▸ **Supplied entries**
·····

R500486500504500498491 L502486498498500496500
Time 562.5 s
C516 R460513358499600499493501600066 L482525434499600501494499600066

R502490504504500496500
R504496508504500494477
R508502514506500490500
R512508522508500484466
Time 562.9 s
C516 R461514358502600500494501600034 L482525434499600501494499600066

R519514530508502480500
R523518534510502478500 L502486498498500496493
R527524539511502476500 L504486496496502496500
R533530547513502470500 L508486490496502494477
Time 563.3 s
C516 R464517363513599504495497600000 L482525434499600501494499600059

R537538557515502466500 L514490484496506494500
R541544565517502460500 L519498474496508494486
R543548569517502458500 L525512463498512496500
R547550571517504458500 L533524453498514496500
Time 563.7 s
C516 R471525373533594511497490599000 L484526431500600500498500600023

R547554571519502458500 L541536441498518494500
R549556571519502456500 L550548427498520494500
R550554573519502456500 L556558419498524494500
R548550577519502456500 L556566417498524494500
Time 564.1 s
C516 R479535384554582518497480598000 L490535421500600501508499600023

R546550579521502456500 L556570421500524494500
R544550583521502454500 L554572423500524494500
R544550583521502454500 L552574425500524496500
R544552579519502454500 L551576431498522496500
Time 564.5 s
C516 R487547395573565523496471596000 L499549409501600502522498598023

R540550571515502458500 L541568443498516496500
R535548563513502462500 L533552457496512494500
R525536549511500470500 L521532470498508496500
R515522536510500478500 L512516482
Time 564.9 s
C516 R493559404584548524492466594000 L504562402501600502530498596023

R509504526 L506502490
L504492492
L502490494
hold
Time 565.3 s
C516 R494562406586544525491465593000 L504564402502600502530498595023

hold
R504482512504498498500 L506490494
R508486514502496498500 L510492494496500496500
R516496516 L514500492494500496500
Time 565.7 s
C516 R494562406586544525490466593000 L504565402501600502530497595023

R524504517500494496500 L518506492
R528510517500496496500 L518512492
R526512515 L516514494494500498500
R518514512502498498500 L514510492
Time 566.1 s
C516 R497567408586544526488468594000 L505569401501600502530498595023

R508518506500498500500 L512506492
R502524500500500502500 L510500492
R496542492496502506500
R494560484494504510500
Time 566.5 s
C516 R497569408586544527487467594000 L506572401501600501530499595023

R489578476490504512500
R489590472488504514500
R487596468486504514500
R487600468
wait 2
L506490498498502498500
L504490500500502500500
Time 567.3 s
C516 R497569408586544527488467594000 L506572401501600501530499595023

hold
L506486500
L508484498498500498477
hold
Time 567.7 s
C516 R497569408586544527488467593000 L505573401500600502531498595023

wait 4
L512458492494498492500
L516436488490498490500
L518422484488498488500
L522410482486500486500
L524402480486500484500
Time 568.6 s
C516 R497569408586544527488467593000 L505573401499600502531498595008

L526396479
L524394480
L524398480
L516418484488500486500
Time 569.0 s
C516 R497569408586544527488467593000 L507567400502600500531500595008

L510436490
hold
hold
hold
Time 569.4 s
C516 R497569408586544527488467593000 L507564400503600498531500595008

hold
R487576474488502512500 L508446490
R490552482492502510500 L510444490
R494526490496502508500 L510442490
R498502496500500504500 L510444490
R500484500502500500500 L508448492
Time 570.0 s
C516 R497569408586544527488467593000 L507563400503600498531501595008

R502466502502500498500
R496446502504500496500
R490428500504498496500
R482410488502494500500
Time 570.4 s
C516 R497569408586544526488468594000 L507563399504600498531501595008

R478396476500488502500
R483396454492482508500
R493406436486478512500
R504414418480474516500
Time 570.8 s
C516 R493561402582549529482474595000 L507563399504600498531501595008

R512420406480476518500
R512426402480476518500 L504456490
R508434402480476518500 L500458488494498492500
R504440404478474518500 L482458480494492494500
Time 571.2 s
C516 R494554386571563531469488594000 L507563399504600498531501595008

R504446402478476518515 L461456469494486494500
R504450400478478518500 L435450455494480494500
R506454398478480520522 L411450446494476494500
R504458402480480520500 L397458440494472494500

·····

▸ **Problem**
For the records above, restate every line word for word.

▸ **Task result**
R500486500504500498491 L502486498498500496500
Time 562.5 s
C516 R460513358499600499493501600066 L482525434499600501494499600066

R502490504504500496500
R504496508504500494477
R508502514506500490500
R512508522508500484466
Time 562.9 s
C516 R461514358502600500494501600034 L482525434499600501494499600066

R519514530508502480500
R523518534510502478500 L502486498498500496493
R527524539511502476500 L504486496496502496500
R533530547513502470500 L508486490496502494477
Time 563.3 s
C516 R464517363513599504495497600000 L482525434499600501494499600059

R537538557515502466500 L514490484496506494500
R541544565517502460500 L519498474496508494486
R543548569517502458500 L525512463498512496500
R547550571517504458500 L533524453498514496500
Time 563.7 s
C516 R471525373533594511497490599000 L484526431500600500498500600023

R547554571519502458500 L541536441498518494500
R549556571519502456500 L550548427498520494500
R550554573519502456500 L556558419498524494500
R548550577519502456500 L556566417498524494500
Time 564.1 s
C516 R479535384554582518497480598000 L490535421500600501508499600023

R546550579521502456500 L556570421500524494500
R544550583521502454500 L554572423500524494500
R544550583521502454500 L552574425500524496500
R544552579519502454500 L551576431498522496500
Time 564.5 s
C516 R487547395573565523496471596000 L499549409501600502522498598023

R540550571515502458500 L541568443498516496500
R535548563513502462500 L533552457496512494500
R525536549511500470500 L521532470498508496500
R515522536510500478500 L512516482
Time 564.9 s
C516 R493559404584548524492466594000 L504562402501600502530498596023

R509504526 L506502490
L504492492
L502490494
hold
Time 565.3 s
C516 R494562406586544525491465593000 L504564402502600502530498595023

hold
R504482512504498498500 L506490494
R508486514502496498500 L510492494496500496500
R516496516 L514500492494500496500
Time 565.7 s
C516 R494562406586544525490466593000 L504565402501600502530497595023

R524504517500494496500 L518506492
R528510517500496496500 L518512492
R526512515 L516514494494500498500
R518514512502498498500 L514510492
Time 566.1 s
C516 R497567408586544526488468594000 L505569401501600502530498595023

R508518506500498500500 L512506492
R502524500500500502500 L510500492
R496542492496502506500
R494560484494504510500
Time 566.5 s
C516 R497569408586544527487467594000 L506572401501600501530499595023

R489578476490504512500
R489590472488504514500
R487596468486504514500
R487600468
wait 2
L506490498498502498500
L504490500500502500500
Time 567.3 s
C516 R497569408586544527488467594000 L506572401501600501530499595023

hold
L506486500
L508484498498500498477
hold
Time 567.7 s
C516 R497569408586544527488467593000 L505573401500600502531498595023

wait 4
L512458492494498492500
L516436488490498490500
L518422484488498488500
L522410482486500486500
L524402480486500484500
Time 568.6 s
C516 R497569408586544527488467593000 L505573401499600502531498595008

L526396479
L524394480
L524398480
L516418484488500486500
Time 569.0 s
C516 R497569408586544527488467593000 L507567400502600500531500595008

L510436490
hold
hold
hold
Time 569.4 s
C516 R497569408586544527488467593000 L507564400503600498531500595008

hold
R487576474488502512500 L508446490
R490552482492502510500 L510444490
R494526490496502508500 L510442490
R498502496500500504500 L510444490
R500484500502500500500 L508448492
Time 570.0 s
C516 R497569408586544527488467593000 L507563400503600498531501595008

R502466502502500498500
R496446502504500496500
R490428500504498496500
R482410488502494500500
Time 570.4 s
C516 R497569408586544526488468594000 L507563399504600498531501595008

R478396476500488502500
R483396454492482508500
R493406436486478512500
R504414418480474516500
Time 570.8 s
C516 R493561402582549529482474595000 L507563399504600498531501595008

R512420406480476518500
R512426402480476518500 L504456490
R508434402480476518500 L500458488494498492500
R504440404478474518500 L482458480494492494500
Time 571.2 s
C516 R494554386571563531469488594000 L507563399504600498531501595008

R504446402478476518515 L461456469494486494500
R504450400478478518500 L435450455494480494500
R506454398478480520522 L411450446494476494500
R504458402480480520500 L397458440494472494500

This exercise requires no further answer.